La campagne électorale de 2022 en ligne de mire
Avec déjà la campagne électorale de 2022 en ligne de mire, la Fondation réitère donc un certain nombre de revendications : renforcement de la politique du Logement d'abord, mise en œuvre d'une garantie universelle des loyers, création d'un fonds national d'aide aux impayés de loyers et interdiction effective des expulsions sans relogement, augmentation "de façon significative" de la production de logements sociaux et très sociaux, remplacement des incitations à rénover par une obligation de rénover, plan de soutien au secteur HLM, ou encore création d'un "fonds spécial pour baisser temporairement les loyers des ménages entrant dans le parc avec de très faibles ressources".

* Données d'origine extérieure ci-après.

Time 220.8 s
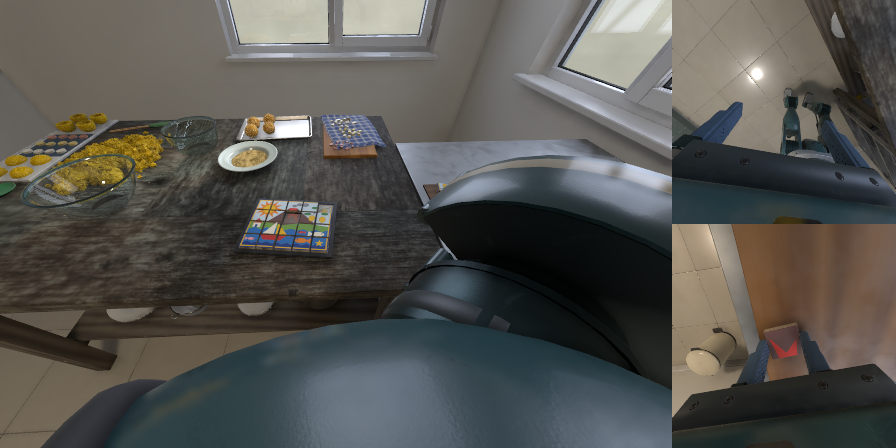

A noter : le rapport 2021 comporte également un troisième cahier consacré à la rénovation énergétique, pourtant critiquée par ailleurs comme absorbant une trop grande part des ressources du plan de relance consacré au logement. Cette partie, moins convaincante que les précédentes, pointe "des objectifs de rénovation ambitieux", mais "des résultats et des investissements décevants". Très rétrospective – même si elle évoque le dispositif MaPrimeRénov', autrement dit la prime de transition énergétique (PTE) rénovée – elle semble ignorer la hausse de 95% du budget de l'Anah pour 2021 et un nombre de logements rénovés qui devrait passer de 94.000 en 2018 à 600.000 cette année (voir notre article dans l'édition de ce jour).